Lookup command doesn't always return everybody that it should.

For example:

[6:47 PM] Tobiwan: /lookup Colonel Starck +7star
[6:47 PM] BOTAP-5R Protocol Droid: 2 players have Colonel Starck [+7star].
[6:47 PM] BOTAP-5R Protocol Droid: shadouw2
tyrovest

[6:42 PM] Tobiwan: /lookup Colonel Starck +6star
[6:42 PM] BOTAP-5R Protocol Droid: 5 players have Colonel Starck [+6star].
[6:42 PM] BOTAP-5R Protocol Droid: darsh
mayavi
murilo84sjc
shadouw2
tyrovest

But then using /server-info shows there should be 3 not 2 at 7 stars, and 9 not 5 at 6* or higher.

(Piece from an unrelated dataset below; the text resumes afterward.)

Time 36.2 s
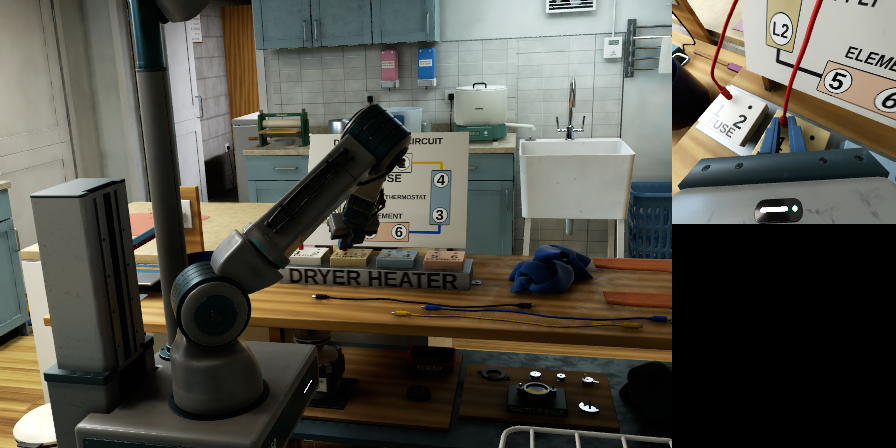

[10:35 AM] Tobiwan: /server-info Colonel Starck
[10:36 AM] BOTAP-5R Protocol Droid: From 176 AP-5R Bot Factory players, 32 have Colonel Starck

Stars:
3 at 7 stars
6 at 6 stars
14 at 5 stars
9 at 4 stars
ronoaldo commented 6 years ago

So this is a little odd, but happens because of cached data. Long story short, I started fetching data directly from the website for every command; once bot started to get rate-limits from the website, I implemented a cache, and this cache is not used by all commands. Hence server-info and lookup can return different results for several reasons (outlined bellow).

Background on the caching

After several attempts to write some sort of useful caching system that did not used a lot of memory, the best option was to parse the data once (since profiles changes only around 24hs) and save it to a shared DB where AP and other copies of it could load information from. Then I launched the https://swgoh-api.appspot.com/, a hosted API tool that crawls the site data and returns JSON (https://swgoh-api.appspot.com/v1/profile/ronoaldo). This tool returns saved data from Cloud Datastore, and this data is updated every 4 hours. A related issue is when this cache does not refresh. This can happen due to a bug in the parsing library: when a new character is introduced, the cache is not rebuilt and the API returns stale data. The API uses an IP pool and very very soft crawling so rate-limits here are uncommon or non-harmful.

What are the root causes of this issue?

Things can go wrong with server-info if the site rate-limit us: you may start to get inconsistent data between calls because the bot handles an rate-limit error as if the player does not have the character.

Things can go wrong with lookup if the API has stale data compared with the website, either because the API has an error and fails to update, or because the profile was updated but cache was not yet invalidated (cache is valid for at least 24 hours).

Suggestions to fix

Ideally both server-info and lookup should fetch data from the API only, not directly parse over and over and over the character data for each player on each command. This fix will make both consistent.

A second patch on the API to better handle caching (perhaps being more aggressive with caching?) should make then both commands as correct as possible due to the constraints.